For Martin Schrimpf, the promise of artificial intelligence is not in the tasks that it can achieve. That lies in what AI might reveal about human intelligence.
He is working to build a “digital twin” of the brain using artificial neural networks. The AI model is loosely inspired by how neurons communicate with each other.
Its final goal sounds almost slick and epic, but his approach is simple. First, he and his colleagues test people with language and vision-related tasks. Next, we compare observed behaviors or brain activity with results from AI models constructed to do the same thing. Finally, we use the data to fine-tune the model to create an increasingly human AI.
Because this process works best with more data and more models, Schrimpf has built an open source platform called Brain Score, which includes nearly 100 human neural and behavioral data sets. Since Schrimpf first developed the platform in 2017, when he was still in graduate school, researchers have tested thousands of AI models against human data.

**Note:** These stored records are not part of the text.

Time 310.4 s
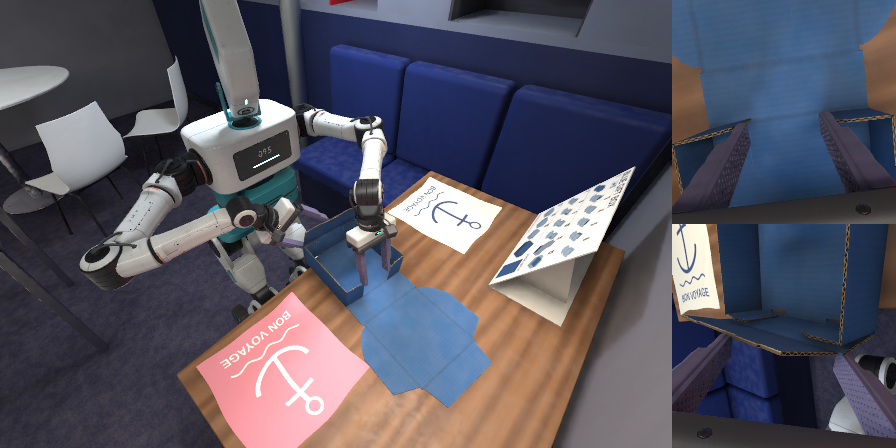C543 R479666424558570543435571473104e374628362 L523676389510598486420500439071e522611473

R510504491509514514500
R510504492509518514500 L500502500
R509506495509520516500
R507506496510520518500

Schrimpf originally planned to work in the technology industry, but after co-founding a software startup during his early academic background, he felt unfulfilled. “I thought I could ask neuroscientists how the brain works. That would help me build better AI,” he said. “But I realized there was a big opportunity in the opposite direction: Prototyping ideas in Silico [on a computer] Explain the brain using AI models. ”
He moved from his hometown of Germany to the United States and earned a PhD in Brain and Cognitive Sciences from the Massachusetts Institute of Technology. In 2023 he returned to Europe and started the Neuroai Lab at Lausanne, the Federal Institute of Technology, Switzerland.